From: Eric Sosman on
Martin Gregorie wrote:
> On Sat, 05 Dec 2009 10:11:30 +0000, Tom Anderson wrote:
>
>> Although this still doesn't handle crashes. I think there is a trick you
>> can do on unix to have files deleted even when the process crashes -
>> something like create, open, then delete the directory entry, so that
>> the only reference keeping the file alive is from the open filehandle,
>> which will die when the process exits - but i don't know if there's a
>> way to use it from java. Or even that this is definitely correct.
>>
> Thats correct. Its the standard UNIX idiom for making sure that temporary
> files don't outlive the process that created them no matter how it dies.
>
> It should work from Java since its not language-dependent, though of
> course its not portable outside outside the *nix world.
>
>> However, by default, createTempFile puts files in java.io.tmpdir, which
>> on unix machines will typically be /tmp. Files there are subject to
>> deletion at the whim of the OS, so to an extent, you can delegate the
>> problem of worrying about deleting files to that.
>>
> You should attempt to delete them at some stage because there's no
> guarantee that the OS will. Its merely a way of guaranteeing that the
> tempfile has a unique name no matter how many copies of the process are
> running.
>
> A more useful approach would be to start the process(es) from a shell
> script or control process whose first action is to delete all temporary
> files it finds that are used by the processes it controls: this will be
> portable provided the script/control process is portable: no reason it
> shouldn't be written in Java or a portable scripting language like Groovy
> or Python.
>
>> That said, i'm not sure what current unixen's policies towards /tmp are;
>> i believe linux will only delete things at reboot, not during normal
>> operation, which makes this less useful.
>>
> I'm not certain that temp files are necessarily deleted at boot because
> that does slow down crash recovery. Since a file in temp will survive
> until its closed, its equally likely that there's a cron job that runs
> 'rm -rf /tmp/*' sometime after midnight each day. The real caveat is that
> no program creating files in /tmp should expect them to be there after it
> terminates, i.e. don't pass them to another program started after the
> first ends.

(Marginally topical) On Solaris, the Unix flavor I'm most
familiar with, /tmp is usually mounted on a tmpfs file system.
This is a memory-resident file system to the extent possible,
spilling over into swap space as needed. Nothing special needs
to happen at reboot to "clean out" tmpfs, no more than anything
special needs to happen to "clean out" swap files: The newly-
booted system just initializes its metadata to say "empty," and
everything from prior incarnations is gone.

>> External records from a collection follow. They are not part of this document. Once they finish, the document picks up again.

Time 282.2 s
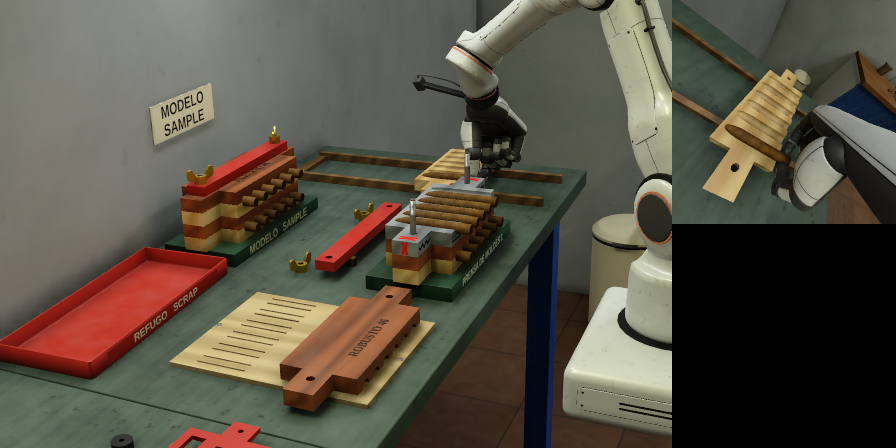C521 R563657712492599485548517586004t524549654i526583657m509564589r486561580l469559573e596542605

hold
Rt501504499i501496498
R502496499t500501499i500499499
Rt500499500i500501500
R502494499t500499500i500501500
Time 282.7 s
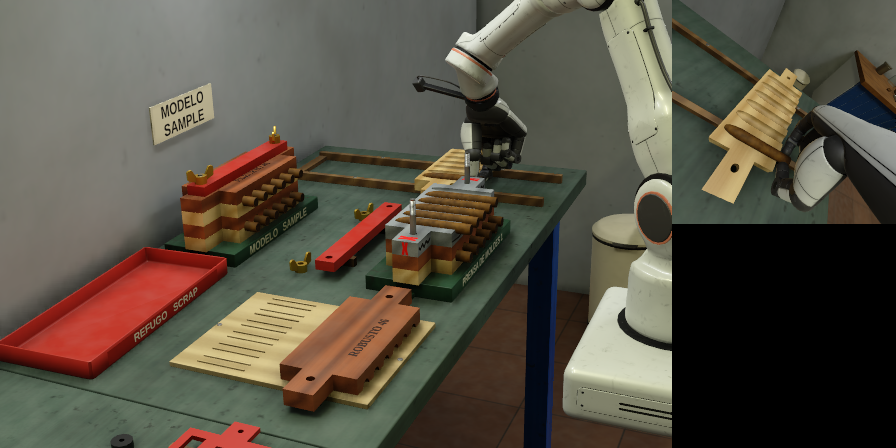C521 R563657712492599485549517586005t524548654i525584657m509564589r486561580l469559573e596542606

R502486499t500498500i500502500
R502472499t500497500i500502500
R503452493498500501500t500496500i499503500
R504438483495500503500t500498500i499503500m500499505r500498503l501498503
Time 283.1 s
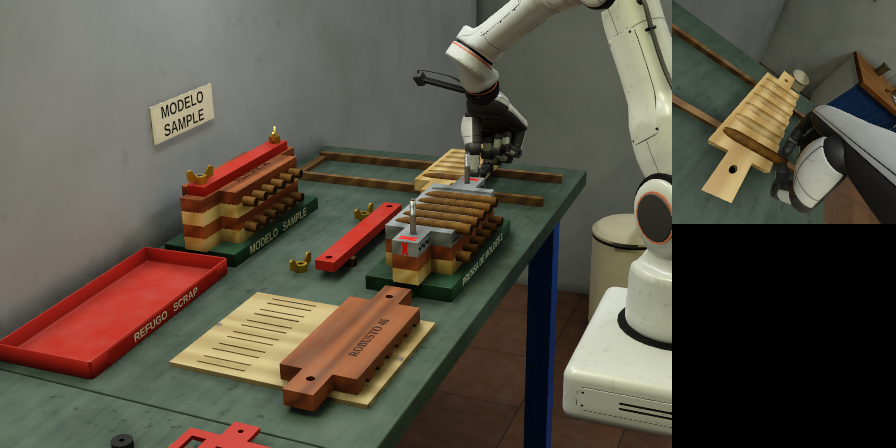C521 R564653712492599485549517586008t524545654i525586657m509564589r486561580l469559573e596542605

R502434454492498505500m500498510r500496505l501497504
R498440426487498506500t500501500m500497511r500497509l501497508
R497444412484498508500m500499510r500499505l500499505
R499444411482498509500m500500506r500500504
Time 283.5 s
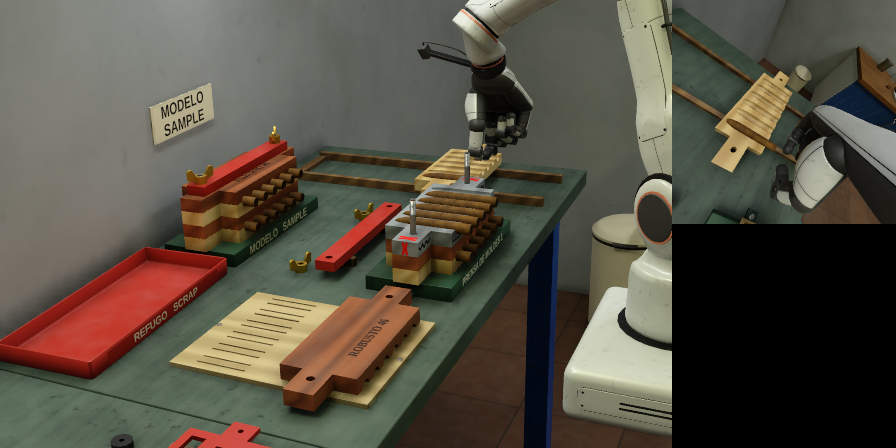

Also, it's a *very* bad idea to purge /tmp blindly, even if
you're careful only to purge files that haven't been modified
in a while. I recall working with a server application that put
files in /tmp and mmap'ed them to share memory between its multiple
processes. Since simple paging I/O to and from a file opened a
week ago doesn't change the files' modification date, along came
the customer's /tmp-purging cron job and BLOOEY went the server ...

--
Eric Sosman
esosman(a)ieee-dot-org.invalid
From: Martin Gregorie on
On Sat, 05 Dec 2009 18:30:26 -0500, Eric Sosman wrote:

>
> Also, it's a *very* bad idea to purge /tmp blindly, even if
> you're careful only to purge files that haven't been modified in a
> while. I recall working with a server application that put files in
> /tmp and mmap'ed them to share memory between its multiple processes.
> Since simple paging I/O to and from a file opened a week ago doesn't
> change the files' modification date, along came the customer's
> /tmp-purging cron job and BLOOEY went the server ...
>
Good point.

When I've needed to do this on Unices I've used the Unix IPC library
functions to hand references to shared memory segments between programs.
But you can't do that in Java AFAIK.

The only place I've used mmap files was on Tandem (now HP) Guardian fault
tolerant systems where an mmapped file was the only possibility because
the sharing processes were almost guaranteed to be on different CPUs with
nothing in common except shared disk. If I used them on a *NIX system
they'd probably need to be persistent data and so would be sitting in
normal directories alongside named pipes.


--
martin@ | Martin Gregorie
gregorie. | Essex, UK
org |
From: Tom Anderson on
On Sat, 5 Dec 2009, Eric Sosman wrote:

> Martin Gregorie wrote:
>> On Sat, 05 Dec 2009 10:11:30 +0000, Tom Anderson wrote:
>>
>>> However, by default, createTempFile puts files in java.io.tmpdir, which
>>> on unix machines will typically be /tmp. Files there are subject to
>>> deletion at the whim of the OS, so to an extent, you can delegate the
>>> problem of worrying about deleting files to that.
>>
>> You should attempt to delete them at some stage because there's no
>> guarantee that the OS will. Its merely a way of guaranteeing that the
>> tempfile has a unique name no matter how many copies of the process are
>> running.
>
> (Marginally topical) On Solaris, the Unix flavor I'm most familiar
> with, /tmp is usually mounted on a tmpfs file system. This is a
> memory-resident file system to the extent possible, spilling over into
> swap space as needed. Nothing special needs to happen at reboot to
> "clean out" tmpfs, no more than anything special needs to happen to
> "clean out" swap files: The newly- booted system just initializes its
> metadata to say "empty," and everything from prior incarnations is gone.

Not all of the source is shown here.